Procedures in CTX_REPORT

The CTX_REPORT package contains the following procedures:

Name	Description
`DESCRIBE_INDEX`	Create a report describing the index.
`DESCRIBE_POLICY`	Create a report describing a policy.
`CREATE_INDEX_SCRIPT`	Creates a SQL*Plus script to duplicate the named index.
`CREATE_POLICY_SCRIPT`	Creates a SQL*Plus script to duplicate the named policy.
`INDEX_SIZE`	Creates a report to show the internal objects of an index, their tablespaces and used sizes.
`INDEX_STATS`	Creates a report to show the various statistics of an index.
`TOKEN_INFO`	Creates a report showing the information for a token, decoded.
`TOKEN_TYPE`	Translates a name and returns a numeric token type.

Using the Function Versions

Some of the procedures in the CTX_REPORT package have function variants. You can call these functions as follows:

select ctx_report.describe_index('MYINDEX') from dual;

In SQL*Plus, to generate an output file to send to support, you can do:

set long 64000
set pages 0
set heading off
set feedback off
spool outputfile
select ctx_report.describe_index('MYINDEX') from dual;
spool off

DESCRIBE_INDEX

Creates a report describing the index. This includes the settings of the index meta-data, the indexing objects used, the settings of the attributes of the objects, and index partition descriptions, if any.

You can call this operation as a procedure with an IN OUT CLOB parameter or as a function that returns the report as a CLOB.

Syntax

procedure CTX_REPORT.DESCRIBE_INDEX(
  index_name IN VARCHAR2,
  report     IN OUT NOCOPY CLOB
);

function CTX_REPORT.DESCRIBE_INDEX(
  index_name IN VARCHAR2
) return CLOB;

index_name

Specify the name of the index to describe.

report

Specify the CLOB locator to which to write the report.

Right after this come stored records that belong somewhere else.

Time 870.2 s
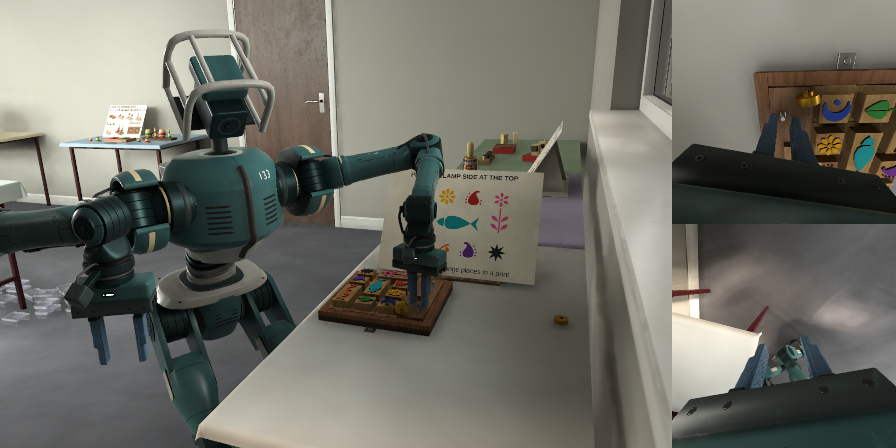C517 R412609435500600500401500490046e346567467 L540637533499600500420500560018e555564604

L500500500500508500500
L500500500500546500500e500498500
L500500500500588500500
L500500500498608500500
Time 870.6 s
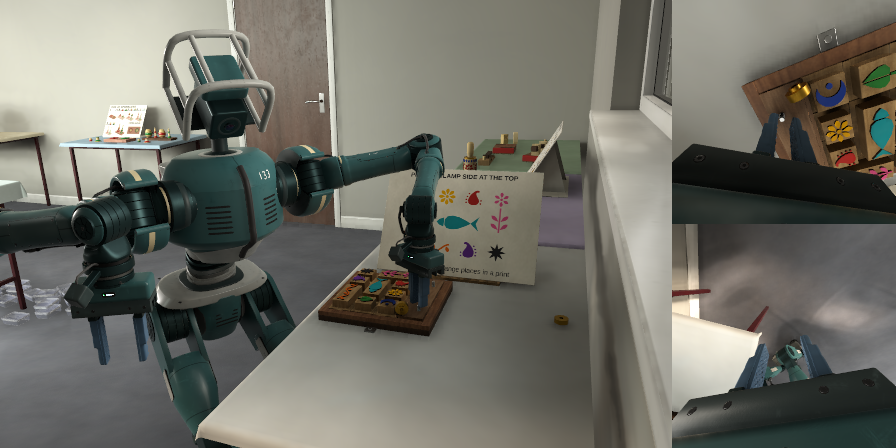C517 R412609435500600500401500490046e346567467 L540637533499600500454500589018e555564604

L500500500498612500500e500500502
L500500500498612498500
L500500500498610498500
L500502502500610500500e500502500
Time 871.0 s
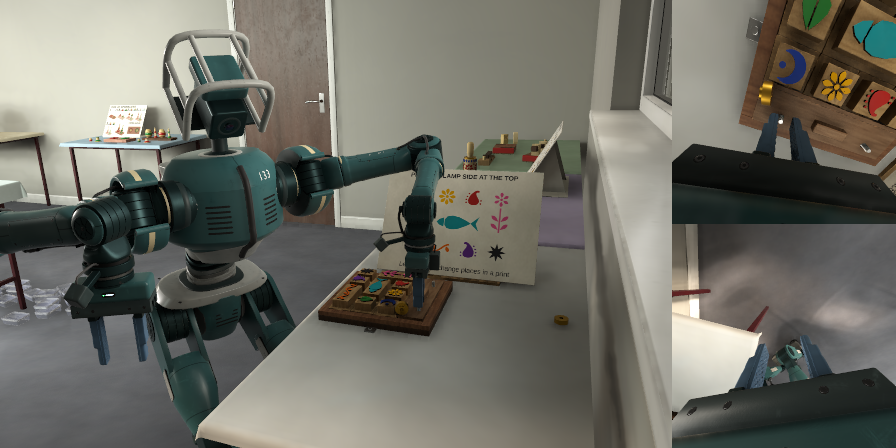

If report is NULL, a session-duration temporary CLOB will be created and returned. It is the caller's responsibility to free this temporary CLOB as needed.

The report CLOB will be truncated before report is generated, so any existing contents will be overwritten by this call.

DESCRIBE_POLICY

Creates a report describing the policy. This includes the settings of the policy meta-data, the indexing objects used, the settings of the attributes of the objects.

You can call this operation as a procedure with an IN OUT CLOB parameter or as a function that returns the report as a CLOB.

Syntax

procedure CTX_REPORT.DESCRIBE_POLICY(
  policy_name IN VARCHAR2,
  report     IN OUT NOCOPY CLOB
);

function CTX_REPORT.DESCRIBE_POLICY(
  policy_name IN VARCHAR2
) return CLOB;

policy_name

Specify the name of the policy to describe

report

Specify the CLOB locator to which to write the report.

If report is NULL, a session-duration temporary CLOB will be created and returned. It is the caller's responsibility to free this temporary CLOB as needed.

The report CLOB will be truncated before report is generated, so any existing contents will be overwritten by this call.

CREATE_INDEX_SCRIPT

Creates a SQL*Plus script which will create a text index that duplicates the named text index.

The created script will include creation of preferences identical to those used in the named text index. However, the names of the preferences will be different.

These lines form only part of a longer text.